Geiger: Prinzipiell sehe ich da schon eine gewisse Gefahr. Schließlich lernen die Chinesen sehr schnell. Was früher eine Generation gedauert hat, das dauert heute vielleicht ein, zwei, oder drei Jahre. Ältere Maschinenreihen – zum Beispiel aus Lizenzproduktionen – werden in China zügig weiterentwickelt und mit moderner CNC-Technik aus dm Westen ausgestattet. Die chinesische Billigmaschine kommt, wenn es der Kunde wünscht, heute mit einer Fanuc-, Heidenhain- oder Siemens-Steuerung. Das war früher undenkbar und hätte auch technisch nie funktioniert. Und wenn Sie dann in als Käufer einer chinesischen Billigmaschine in zehn Jahren zu dem Händler kommen, bei dem sie Maschine gekauft haben und sagen: „Sie ist kaputt, überholen Sie mir die“. Dann wird er Ihnen antworten: „Schmeiß das Ding doch einfach weg und kauf Dir eine Neue“. Noch einmal zurück zur Simtos, der koreanischen Werkzeugmaschinenmesse. Da stehen Maschinen – auch europäische Fabrikate –, die werden in China gebaut, nach Korea oder in andere asiatische Länder verkauft, einzig und allein über dem Preis. Setzt sich dieser Trend fort, wird es für Anbieter hochwertigen Gebrauchtmaschinen nicht leichter, hier mitzuhalten.

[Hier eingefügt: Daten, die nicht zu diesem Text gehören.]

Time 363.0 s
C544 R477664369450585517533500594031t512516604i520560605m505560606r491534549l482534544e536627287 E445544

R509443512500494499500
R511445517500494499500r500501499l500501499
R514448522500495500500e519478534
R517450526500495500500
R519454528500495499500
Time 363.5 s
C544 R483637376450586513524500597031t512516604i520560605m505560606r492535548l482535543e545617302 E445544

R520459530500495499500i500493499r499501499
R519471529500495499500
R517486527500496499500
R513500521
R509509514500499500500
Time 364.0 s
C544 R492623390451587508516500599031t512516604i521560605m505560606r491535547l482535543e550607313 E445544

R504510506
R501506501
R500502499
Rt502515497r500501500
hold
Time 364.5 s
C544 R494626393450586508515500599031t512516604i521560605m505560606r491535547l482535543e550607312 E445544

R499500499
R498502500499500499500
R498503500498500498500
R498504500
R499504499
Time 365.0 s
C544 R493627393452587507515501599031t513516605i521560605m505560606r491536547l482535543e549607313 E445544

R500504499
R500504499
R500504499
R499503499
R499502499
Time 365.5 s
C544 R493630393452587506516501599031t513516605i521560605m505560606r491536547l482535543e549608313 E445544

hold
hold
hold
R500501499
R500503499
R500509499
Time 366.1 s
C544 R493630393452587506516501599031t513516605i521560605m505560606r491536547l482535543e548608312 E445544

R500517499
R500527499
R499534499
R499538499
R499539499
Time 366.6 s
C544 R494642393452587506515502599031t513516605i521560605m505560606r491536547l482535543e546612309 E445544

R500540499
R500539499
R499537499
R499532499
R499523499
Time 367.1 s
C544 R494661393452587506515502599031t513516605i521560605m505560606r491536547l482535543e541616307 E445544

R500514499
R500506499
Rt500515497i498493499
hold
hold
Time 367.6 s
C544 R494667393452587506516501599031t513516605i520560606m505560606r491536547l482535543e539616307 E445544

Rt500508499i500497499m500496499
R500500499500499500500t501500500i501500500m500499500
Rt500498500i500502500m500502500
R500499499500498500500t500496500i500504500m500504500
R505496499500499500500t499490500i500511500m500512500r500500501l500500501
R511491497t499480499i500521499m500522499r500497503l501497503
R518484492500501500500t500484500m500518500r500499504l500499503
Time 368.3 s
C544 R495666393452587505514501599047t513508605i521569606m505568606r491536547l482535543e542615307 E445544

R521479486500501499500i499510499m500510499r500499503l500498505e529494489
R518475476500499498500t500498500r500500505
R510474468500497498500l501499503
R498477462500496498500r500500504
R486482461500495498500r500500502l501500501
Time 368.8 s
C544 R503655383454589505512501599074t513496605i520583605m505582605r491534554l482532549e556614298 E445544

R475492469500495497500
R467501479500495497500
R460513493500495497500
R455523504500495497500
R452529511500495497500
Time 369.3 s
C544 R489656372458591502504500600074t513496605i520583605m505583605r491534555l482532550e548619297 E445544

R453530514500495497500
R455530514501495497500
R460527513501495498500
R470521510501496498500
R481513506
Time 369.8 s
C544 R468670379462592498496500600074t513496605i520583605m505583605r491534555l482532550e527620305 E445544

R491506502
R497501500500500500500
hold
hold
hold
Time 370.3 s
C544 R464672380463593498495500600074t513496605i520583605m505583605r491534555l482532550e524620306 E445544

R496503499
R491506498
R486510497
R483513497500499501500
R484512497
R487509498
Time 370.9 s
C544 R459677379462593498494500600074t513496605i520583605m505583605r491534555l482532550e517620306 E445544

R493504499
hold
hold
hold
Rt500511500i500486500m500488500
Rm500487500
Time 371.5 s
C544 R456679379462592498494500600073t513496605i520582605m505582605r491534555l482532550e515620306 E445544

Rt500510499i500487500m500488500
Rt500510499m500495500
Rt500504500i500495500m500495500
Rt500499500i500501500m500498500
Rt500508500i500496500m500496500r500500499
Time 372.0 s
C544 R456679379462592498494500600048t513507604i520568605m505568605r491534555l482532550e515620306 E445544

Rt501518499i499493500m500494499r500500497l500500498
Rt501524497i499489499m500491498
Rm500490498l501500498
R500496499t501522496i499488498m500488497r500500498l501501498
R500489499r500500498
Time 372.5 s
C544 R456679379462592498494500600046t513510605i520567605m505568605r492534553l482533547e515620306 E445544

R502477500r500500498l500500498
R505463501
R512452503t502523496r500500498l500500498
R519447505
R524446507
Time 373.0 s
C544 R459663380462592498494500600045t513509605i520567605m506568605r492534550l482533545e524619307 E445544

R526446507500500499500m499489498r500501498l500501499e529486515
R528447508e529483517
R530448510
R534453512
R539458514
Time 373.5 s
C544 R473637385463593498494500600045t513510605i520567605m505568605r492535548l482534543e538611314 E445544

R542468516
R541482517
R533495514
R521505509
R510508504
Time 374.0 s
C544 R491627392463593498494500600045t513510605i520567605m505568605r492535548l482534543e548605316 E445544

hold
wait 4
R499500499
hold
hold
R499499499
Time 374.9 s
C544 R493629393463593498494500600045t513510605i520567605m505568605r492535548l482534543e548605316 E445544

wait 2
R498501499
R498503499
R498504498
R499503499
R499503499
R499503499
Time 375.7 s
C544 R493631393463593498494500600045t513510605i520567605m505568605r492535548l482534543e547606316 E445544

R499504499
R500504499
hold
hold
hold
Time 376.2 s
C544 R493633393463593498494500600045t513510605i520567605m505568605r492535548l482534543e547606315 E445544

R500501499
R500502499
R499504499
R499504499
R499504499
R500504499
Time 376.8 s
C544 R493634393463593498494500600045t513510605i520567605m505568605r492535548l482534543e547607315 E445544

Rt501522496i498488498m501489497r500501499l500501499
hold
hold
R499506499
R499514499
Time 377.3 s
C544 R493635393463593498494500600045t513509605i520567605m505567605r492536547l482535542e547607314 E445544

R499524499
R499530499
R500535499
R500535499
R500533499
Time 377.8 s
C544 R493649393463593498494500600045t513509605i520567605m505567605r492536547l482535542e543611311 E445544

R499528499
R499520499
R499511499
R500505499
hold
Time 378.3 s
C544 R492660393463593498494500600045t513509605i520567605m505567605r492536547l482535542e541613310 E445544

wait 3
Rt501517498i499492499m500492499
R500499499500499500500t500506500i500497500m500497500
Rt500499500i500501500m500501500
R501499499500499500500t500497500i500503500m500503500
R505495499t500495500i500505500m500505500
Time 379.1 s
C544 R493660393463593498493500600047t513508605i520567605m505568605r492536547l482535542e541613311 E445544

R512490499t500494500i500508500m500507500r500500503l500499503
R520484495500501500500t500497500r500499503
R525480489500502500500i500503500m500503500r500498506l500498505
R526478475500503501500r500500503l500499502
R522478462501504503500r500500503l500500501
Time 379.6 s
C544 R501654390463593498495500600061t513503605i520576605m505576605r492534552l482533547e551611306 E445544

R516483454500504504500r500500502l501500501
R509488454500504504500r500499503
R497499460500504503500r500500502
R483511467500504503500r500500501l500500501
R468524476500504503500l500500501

MM: Das Ifo-Institut rechnet zum Jahresende hin und für 2009 mit einer Abschwächung bei den Ausrüstungsinvestitionen in Deutschland. Ist im Gebrauchtmaschinenhandel davon schon etwas zu spüren?

Geiger: Nein, davon merken wir ist derzeit noch nichts. Richtig Sorge macht uns, ich erwähnte es schon, der starke Euro. Auf vielen Märkten kommen wir nur noch über Preisnachlässe ins Geschäft, was natürlich an der Marge kratzt. Ganz ehrlich, sie fehlen uns schon ein bisschen die Inder, Chinesen und Koreaner. Wenn wir früher am Tag manchmal fünf Interessenten aus diesen Ländern hatten, so ist es heute nur noch einer. Inder oder Koreaner müssen, damit sie unsere Maschinen in Euro bezahlen können, mindestens zehn Prozent in Dollar mehr mit diesen Maschinen verdienen als früher. Das tut weh und macht uns für diese Kunden leider weniger interessant.